Consequences of Ineligible Shareholders
If an ineligible shareholder acquires stock in an S corporation, the IRS can terminate the company’s S election. This termination is retroactive to the date of the disqualifying event, meaning corporate income from that date forward may be taxed under C corporation rules, potentially creating a significant tax liability.
To avoid this:
- Regularly review the shareholder roster for compliance.
- Establish provisions in the corporate bylaws or shareholder agreement that restrict transfers to ineligible parties.
- Use buy-sell agreements to quickly remove disqualifying shareholders.
If an inadvertent termination occurs, the corporation may request relief from the IRS under Internal Revenue Code Section 1362(f), provided the violation was unintentional and corrective actions are taken promptly.
Frequently Asked Questions
1. Can a trust be an S corporation shareholder?
Yes, but only certain types—such as grantor trusts, testamentary trusts, voting trusts, ESBTs, and QSSTs—are allowed, and they must meet IRS requirements.

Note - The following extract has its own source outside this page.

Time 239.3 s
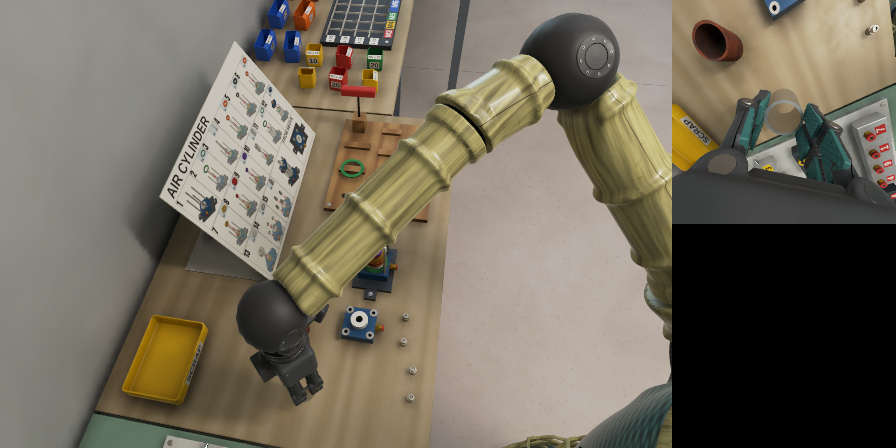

2. What happens if an ineligible shareholder acquires stock?
The IRS may terminate the S corporation’s status retroactively, resulting in C corporation taxation from the date of the disqualifying event.

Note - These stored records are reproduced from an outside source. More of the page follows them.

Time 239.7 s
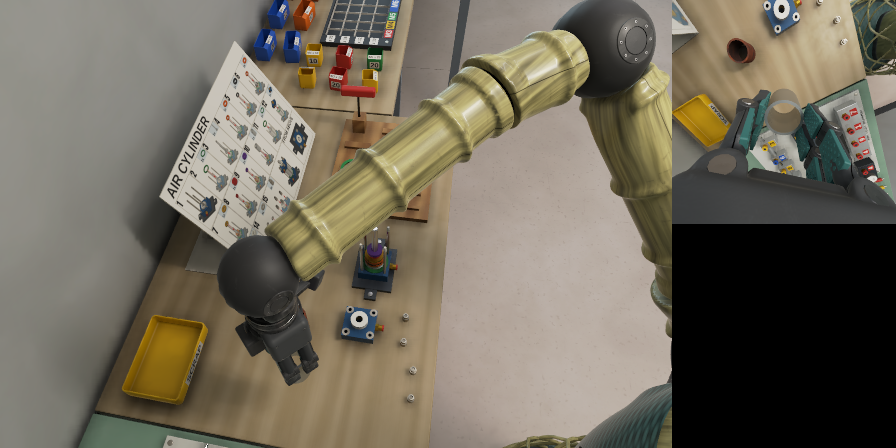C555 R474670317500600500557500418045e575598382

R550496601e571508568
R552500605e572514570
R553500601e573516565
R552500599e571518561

3. Can a nonresident alien own shares in an S corporation?
No. Only U.S. citizens and resident aliens are eligible to be S corporation shareholders.
4. How does the 100-shareholder limit work for families?
Family members, as defined by the IRS, can be counted as one shareholder for the limit, helping larger family-owned businesses qualify.
5. Can an S corporation own another S corporation?
Yes, through a Qualified Subchapter S Subsidiary (QSub) election, which allows one S corp to wholly own another without losing S status.